Finding Missing Angles with Inverse Trig
A free Trigonometry lesson from the “Right Triangle Trigonometry” unit, with a worked example and practice problems including step-by-step solutions.
Right-triangle trigonometry connects an acute angle to side ratios. Students label opposite, adjacent, and hypotenuse from the chosen angle, then use sine, cosine, tangent, or inverse trig to compute a missing side, missing angle, height, distance, or sight line.
What you'll learn
- Label right-triangle sides from a chosen angle
- Set up sine, cosine, tangent, and inverse-trig equations
- Compute side lengths, angles, heights, and distances
Worked example
Problem. Finding Missing Angles with Inverse Trig: A 60-degree angle has hypotenuse 60. Find the opposite side to the nearest tenth.
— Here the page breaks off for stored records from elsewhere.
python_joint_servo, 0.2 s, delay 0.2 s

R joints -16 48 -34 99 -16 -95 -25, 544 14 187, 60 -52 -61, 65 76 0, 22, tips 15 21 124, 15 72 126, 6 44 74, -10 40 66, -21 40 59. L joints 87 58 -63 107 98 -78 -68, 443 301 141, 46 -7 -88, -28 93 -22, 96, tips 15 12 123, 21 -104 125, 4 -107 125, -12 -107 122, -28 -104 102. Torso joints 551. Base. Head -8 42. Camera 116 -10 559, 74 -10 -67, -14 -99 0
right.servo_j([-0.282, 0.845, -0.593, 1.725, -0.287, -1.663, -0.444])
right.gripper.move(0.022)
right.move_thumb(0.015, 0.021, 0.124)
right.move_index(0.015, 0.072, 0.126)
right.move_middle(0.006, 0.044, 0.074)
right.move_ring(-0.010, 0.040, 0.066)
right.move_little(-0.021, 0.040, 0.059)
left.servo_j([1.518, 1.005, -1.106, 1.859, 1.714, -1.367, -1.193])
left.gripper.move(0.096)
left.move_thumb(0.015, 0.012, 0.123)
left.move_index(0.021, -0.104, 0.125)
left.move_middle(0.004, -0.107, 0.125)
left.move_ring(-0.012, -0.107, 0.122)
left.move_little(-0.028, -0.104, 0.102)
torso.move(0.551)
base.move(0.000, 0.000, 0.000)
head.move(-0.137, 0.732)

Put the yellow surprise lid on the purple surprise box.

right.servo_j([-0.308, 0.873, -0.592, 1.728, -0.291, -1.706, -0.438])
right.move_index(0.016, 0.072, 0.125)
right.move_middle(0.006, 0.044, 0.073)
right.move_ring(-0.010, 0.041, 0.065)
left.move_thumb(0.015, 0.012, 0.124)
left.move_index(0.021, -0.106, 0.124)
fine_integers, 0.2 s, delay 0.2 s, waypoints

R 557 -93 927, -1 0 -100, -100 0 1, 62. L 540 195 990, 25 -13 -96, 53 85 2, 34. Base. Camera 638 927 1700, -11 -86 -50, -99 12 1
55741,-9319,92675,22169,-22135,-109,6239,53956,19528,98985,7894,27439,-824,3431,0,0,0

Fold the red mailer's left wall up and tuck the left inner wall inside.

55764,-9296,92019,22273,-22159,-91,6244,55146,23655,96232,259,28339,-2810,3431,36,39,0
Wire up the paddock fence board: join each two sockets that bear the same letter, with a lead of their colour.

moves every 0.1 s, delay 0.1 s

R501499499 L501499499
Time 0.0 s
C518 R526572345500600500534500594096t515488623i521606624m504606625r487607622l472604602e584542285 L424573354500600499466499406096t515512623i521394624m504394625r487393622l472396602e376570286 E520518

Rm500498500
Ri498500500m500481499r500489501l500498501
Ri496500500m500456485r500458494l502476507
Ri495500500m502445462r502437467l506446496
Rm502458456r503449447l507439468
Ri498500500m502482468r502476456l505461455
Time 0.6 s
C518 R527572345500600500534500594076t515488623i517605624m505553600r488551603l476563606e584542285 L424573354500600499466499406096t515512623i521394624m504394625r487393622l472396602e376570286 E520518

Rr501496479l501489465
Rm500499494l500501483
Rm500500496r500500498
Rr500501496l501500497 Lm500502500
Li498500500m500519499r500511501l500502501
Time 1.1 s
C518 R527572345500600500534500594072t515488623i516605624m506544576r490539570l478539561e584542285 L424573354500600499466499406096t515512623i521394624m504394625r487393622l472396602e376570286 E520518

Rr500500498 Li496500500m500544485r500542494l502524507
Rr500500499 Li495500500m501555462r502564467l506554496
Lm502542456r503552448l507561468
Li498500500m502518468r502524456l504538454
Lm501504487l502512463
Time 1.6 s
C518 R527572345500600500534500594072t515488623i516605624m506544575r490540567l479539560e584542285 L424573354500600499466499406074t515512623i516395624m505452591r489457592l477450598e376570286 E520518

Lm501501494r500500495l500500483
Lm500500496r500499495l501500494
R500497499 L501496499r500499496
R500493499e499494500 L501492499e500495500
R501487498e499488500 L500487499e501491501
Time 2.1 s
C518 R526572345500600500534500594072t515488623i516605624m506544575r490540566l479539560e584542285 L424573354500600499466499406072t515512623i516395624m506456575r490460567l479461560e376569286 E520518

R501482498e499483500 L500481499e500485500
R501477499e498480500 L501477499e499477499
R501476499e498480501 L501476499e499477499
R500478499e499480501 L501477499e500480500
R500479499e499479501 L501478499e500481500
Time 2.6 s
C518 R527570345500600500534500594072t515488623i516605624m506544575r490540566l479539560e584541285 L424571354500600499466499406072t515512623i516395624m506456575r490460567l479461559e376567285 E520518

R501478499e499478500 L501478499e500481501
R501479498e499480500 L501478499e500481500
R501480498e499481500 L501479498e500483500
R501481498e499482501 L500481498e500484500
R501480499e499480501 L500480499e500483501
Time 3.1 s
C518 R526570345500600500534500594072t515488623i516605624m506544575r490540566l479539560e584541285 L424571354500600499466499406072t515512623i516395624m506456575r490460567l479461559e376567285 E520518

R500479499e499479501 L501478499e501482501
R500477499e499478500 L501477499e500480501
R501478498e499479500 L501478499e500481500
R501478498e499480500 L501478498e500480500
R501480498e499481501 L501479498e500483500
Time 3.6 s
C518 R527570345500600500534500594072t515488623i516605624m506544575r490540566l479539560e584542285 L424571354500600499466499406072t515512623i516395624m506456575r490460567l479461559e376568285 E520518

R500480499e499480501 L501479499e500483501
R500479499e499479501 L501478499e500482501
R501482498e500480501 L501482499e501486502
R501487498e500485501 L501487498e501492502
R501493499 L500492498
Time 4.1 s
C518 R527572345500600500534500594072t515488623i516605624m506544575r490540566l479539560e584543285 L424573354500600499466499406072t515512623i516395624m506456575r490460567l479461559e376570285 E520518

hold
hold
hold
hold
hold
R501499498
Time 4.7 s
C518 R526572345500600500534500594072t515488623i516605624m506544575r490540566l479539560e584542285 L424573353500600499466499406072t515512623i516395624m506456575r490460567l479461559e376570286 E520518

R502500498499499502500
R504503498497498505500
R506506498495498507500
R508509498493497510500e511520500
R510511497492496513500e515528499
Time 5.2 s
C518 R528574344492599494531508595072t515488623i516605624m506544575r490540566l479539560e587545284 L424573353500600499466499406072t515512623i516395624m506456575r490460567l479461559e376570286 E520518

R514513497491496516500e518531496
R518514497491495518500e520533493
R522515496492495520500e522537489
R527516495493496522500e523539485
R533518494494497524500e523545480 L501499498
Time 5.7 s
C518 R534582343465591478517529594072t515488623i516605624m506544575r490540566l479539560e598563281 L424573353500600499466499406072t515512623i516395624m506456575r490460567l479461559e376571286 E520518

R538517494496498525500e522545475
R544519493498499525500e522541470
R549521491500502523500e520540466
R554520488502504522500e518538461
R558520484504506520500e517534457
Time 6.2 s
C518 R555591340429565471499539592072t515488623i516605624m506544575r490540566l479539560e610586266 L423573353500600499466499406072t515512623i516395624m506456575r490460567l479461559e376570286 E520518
- Use sine because opposite and hypotenuse are involved.
- opposite = 60sin(60).
- Round at the end.
Answer: 52
Practice problems
1. Finding Missing Angles with Inverse Trig: For angle theta, opposite = 60 and hypotenuse = 87. Find sin(theta).
Show solution
- Warm-up: First identify exactly what the question is asking: Finding Missing Angles with Inverse Trig: For angle theta, opposite = 60 and hypotenuse = 87. Find sin(theta).
- For inverse relationships, reverse the operations in the opposite order and check that the result undoes the original rule.
- Sine is opposite over hypotenuse.
- Use 60/87.
- Simplify to 20/29.
- Check the result by substituting or estimating: the response should match 20/29 and make sense in the original problem.
Answer: 20/29
2. Finding Missing Angles with Inverse Trig: For angle theta, adjacent = 140 and hypotenuse = 148. Find cos(theta).
Show solution
- Warm-up: First identify exactly what the question is asking: Finding Missing Angles with Inverse Trig: For angle theta, adjacent = 140 and hypotenuse = 148. Find cos(theta).
- For inverse relationships, reverse the operations in the opposite order and check that the result undoes the original rule.
- Cosine is adjacent over hypotenuse.
- Use 140/148.
- Simplify to 35/37.
- Check the result by substituting or estimating: the response should match 35/37 and make sense in the original problem.
Answer: 35/37
3. Finding Missing Angles with Inverse Trig: For angle theta, opposite = 55 and adjacent = 300. Find tan(theta).
Show solution
- Warm-up: First identify exactly what the question is asking: Finding Missing Angles with Inverse Trig: For angle theta, opposite = 55 and adjacent = 300. Find tan(theta).
- For inverse relationships, reverse the operations in the opposite order and check that the result undoes the original rule.
- Tangent is opposite over adjacent.
- Use 55/300.
- Simplify to 11/60.
- Check the result by substituting or estimating: the response should match 11/60 and make sense in the original problem.
Answer: 11/60
4. Finding Missing Angles with Inverse Trig: A 60-degree angle has hypotenuse 60. Find the opposite side to the nearest tenth.
Show solution
- Core Practice: First identify exactly what the question is asking: Finding Missing Angles with Inverse Trig: A 60-degree angle has hypotenuse 60. Find the opposite side to the nearest tenth.
- For inverse relationships, reverse the operations in the opposite order and check that the result undoes the original rule.
- Use sine because opposite and hypotenuse are involved.
- opposite = 60sin(60).
- Round at the end.
- Check the result by substituting or estimating: the response should match 52 and make sense in the original problem.
Answer: 52
5. Finding Missing Angles with Inverse Trig: A 30-degree angle has adjacent side 12. Find the hypotenuse to the nearest tenth.
Show solution
- Core Practice: First identify exactly what the question is asking: Finding Missing Angles with Inverse Trig: A 30-degree angle has adjacent side 12. Find the hypotenuse to the nearest tenth.
- For inverse relationships, reverse the operations in the opposite order and check that the result undoes the original rule.
- Use cosine because adjacent and hypotenuse are involved.
- cos(theta) = adjacent/hypotenuse.
- Divide by cos(theta).
- Check the result by substituting or estimating: the response should match 13.9 and make sense in the original problem.